Hence, the payment they would be willing to make for reduction in uncertainty during their retirement should not make them worse off. Or more technically, their utility should not be lower than their current utility levels. Therefore Pmax, the maximum premium that a person would be willing to pay, can be found by minimizing the following cost function for people, for example, in Group A:

\[\begin{equation*} f(P_{\max}) = p \sqrt{40000 \times 20~\text{years} - P_{\max}} + (1 - p) \sqrt{40000 \times 10~\text{years} - P_{\max}} - p \sqrt{40000 \times 20~\text{years}} \end{equation*}\]

Where \(p\) is the probability of living 20 years. The cost function is a function of Pmax and we want to find the value of Pmax that makes the cost function equal to zero. This is a simple optimization problem, but it can be solved with different algorithms. We will start with a brute-force method and then move to more sophisticated ones.

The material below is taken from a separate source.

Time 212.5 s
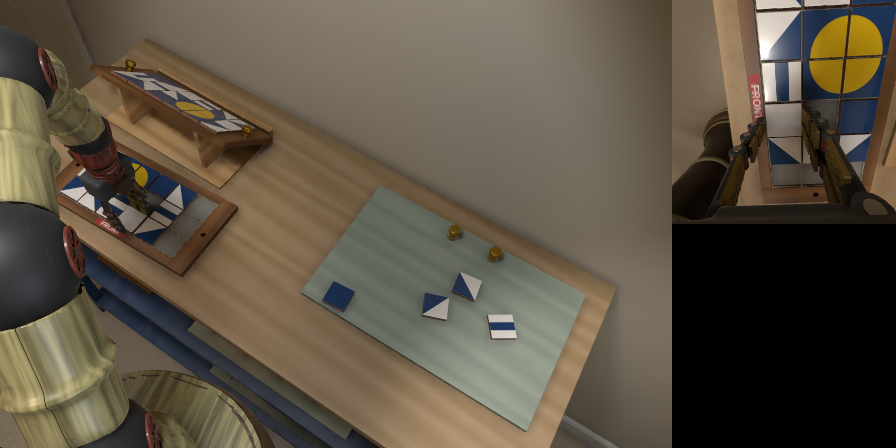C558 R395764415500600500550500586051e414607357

Here is the iteration to solve for Pmax for people in Group A. We created a cost function, costf, that we try to minimize. Change the parameters to play with it. The same algorithm can be used to find Pmax for people in Group B.

library(stats)

p <- 0.85
w1 <- 800000
w2 <- 400000

converged = F
iterations = 0
maxiter <- 600000
learnrate <- 0.5
Pmax <- 10000

while(converged == FALSE){
  costf <- p*sqrt(w1 - Pmax) + (1 - p)*sqrt(w2 - Pmax) - p*sqrt(w1)
  if(costf > 0){
    Pmax <- Pmax + learnrate
    iterations = iterations + 1
  
    if(iterations > maxiter) { 
      print("It cannot converge before finding the optimal Pmax")
      break
    }  
    converged = FALSE
  }else{
    converged = TRUE
    print(paste("Maximum Premium:",
                Pmax, "achieved with",
                iterations, "iterations"))
  }
}

## [1] "Maximum Premium: 150043 achieved with 280086 iterations"

#let's verify it by `uniroot()` which finds the roots for f(x) = 0
costf <- function(x){
  p * sqrt(800000 - x) +
    (1-p) * sqrt(400000 - x) -
    p*sqrt(800000)
  }

paste("Unitroot for f(x) = 0 is ",
      uniroot(costf, c(10000, 200000))$root)

## [1] "Unitroot for f(x) = 0 is  150042.524874307"

There are better functions that we could use for this purpose, but this example works well for our experiment.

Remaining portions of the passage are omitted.